Mir bleiben noch vierzig Minuten, um vor dem ersten Interview meine Notizen noch einmal durchzugehen. Aber fassen wir kurz zusammen. Vor etwa zwei Jahren erhielt ich eine E-Mail von einem Mann namens Jakob Köllhofer, der mich einlud, an einem Projekt teilzunehmen, bei dem »Schriftsteller zu Wissenschaftlern unterschiedlicher Institute der Universität Heidelberg geschickt werden« sollten, um herauszufinden, »ob die ›Naturwissenschaften‹ in der Lage wären, ein Konzept für eine ›neue Metaphysik‹ zu entwickeln«. Ich war fasziniert von Köllhofers Gebrauch der Anführungszeichen, zugleich aber verblüfft von der Idee. Wie kann die Beobachtung der Welt und selbst die daraus folgende Reflexion und Spekulation uns je zu dem Warum der Existenz der Welt führen? Man kann die Urknall-Theorie beweisen und trotzdem nichts darüber erfahren, warum der Urknall sich ereignet hat oder warum er sich in dem betreffenden Moment ereignet hat. Oder ob er sich ereignen musste. Und selbst wenn man all das herausfände, bliebe es immer noch ein Geheimnis, was davor war, und dann wiederum davor.
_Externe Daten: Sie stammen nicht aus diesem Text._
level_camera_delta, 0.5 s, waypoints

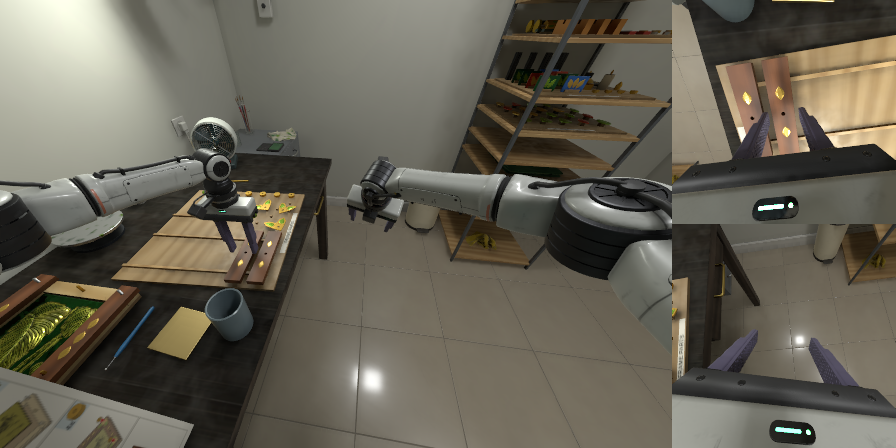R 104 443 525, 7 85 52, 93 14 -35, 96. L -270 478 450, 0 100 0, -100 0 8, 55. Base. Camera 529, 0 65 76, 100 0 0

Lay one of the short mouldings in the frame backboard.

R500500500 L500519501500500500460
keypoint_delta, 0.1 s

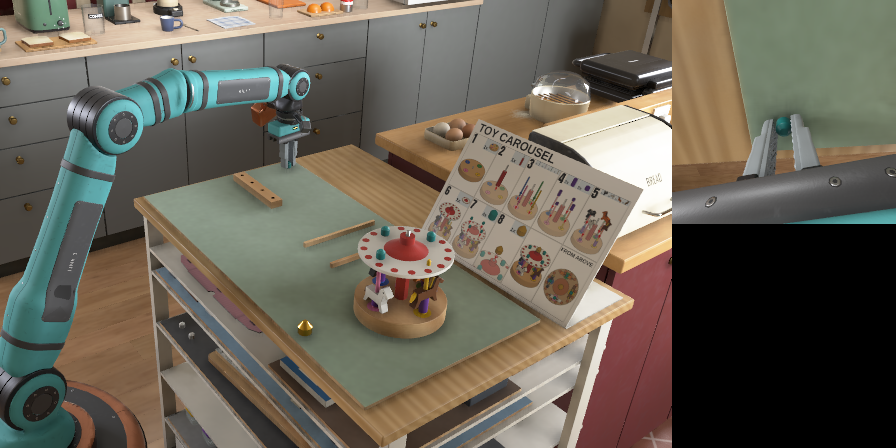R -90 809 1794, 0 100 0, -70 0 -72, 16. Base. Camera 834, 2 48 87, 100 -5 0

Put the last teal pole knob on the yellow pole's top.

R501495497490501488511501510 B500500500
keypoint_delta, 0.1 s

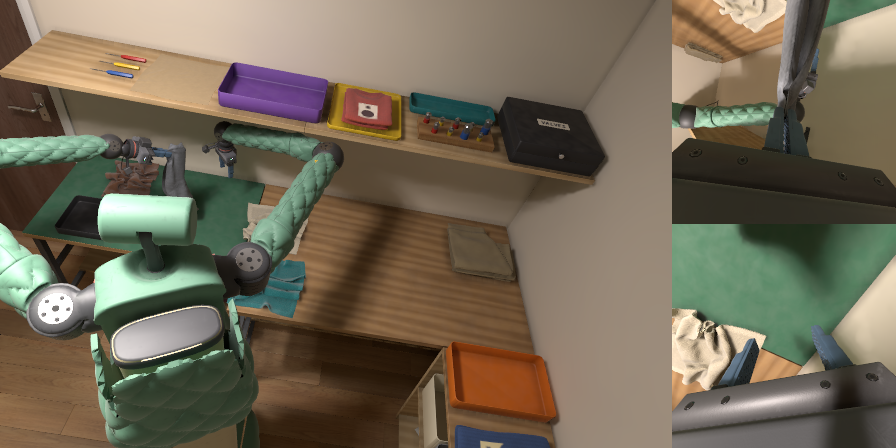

Im weiteren E-Mail-Austausch stellte sich jedoch heraus, dass sich Köllhofer in erster Linie für die Frage interessierte, ob die Wissenschaft in den Köpfen der Menschen allmählich die Religion ersetzte. Das schien eher ein anthropologisches Thema zu sein als harte Wissenschaft, etwas, zu dem ich unter Umständen tatsächlich etwas beisteuern könnte. Hinzu kam, dass in der ursprünglichen Einladung gestanden hatte, Köllhofers Arbeitgeber, das Deutsch-Amerikanische Institut, könne mir dafür »ein ansehnliches Honorar« anbieten. Wer wäre nicht neugierig, was in einem solchen Satz wohl mit »ansehnlich« gemeint war? Zudem hätte ich Gelegenheit, ein paar Spitzenwissenschaftler zu treffen und mit ihnen über das menschliche Bewusstsein zu sprechen.

Denn das Bewusstsein fasziniert mich schon seit einigen Jahren, ich brenne förmlich darauf, über das Thema zu reden und nachzudenken. Womit ich sagen will, dass ich seit ein paar Jahren im Gespräch mit Riccardo Manzotti bin und mit ihm eine der intensivsten und längsten Debatten meines Lebens führe. Und bei der Rückkehr in unser Hotelzimmer machte ich jetzt tatsächlich, als ich mich an den kleinen Schreibtisch dort setzte, den Fehler, vor der Durchsicht meiner Notizen über Sabina Pauen noch meine E-Mails zu checken. Und natürlich war eine Mail von Riccardo eingetroffen, mit einem Link zu einer Rezension des Philosophen Alva Noë über den Film Alles steht Kopf. Eine Filmkritik von einem Philosophen bekommt man nicht alle Tage zu lesen, daher machte ich gleich anschließend den nächsten Fehler, indem ich, statt Pauens Aufsatz über »Object Categorization and Socially Guided Object Learning in Infancy« noch einmal zu lesen, diese Kritik überflog.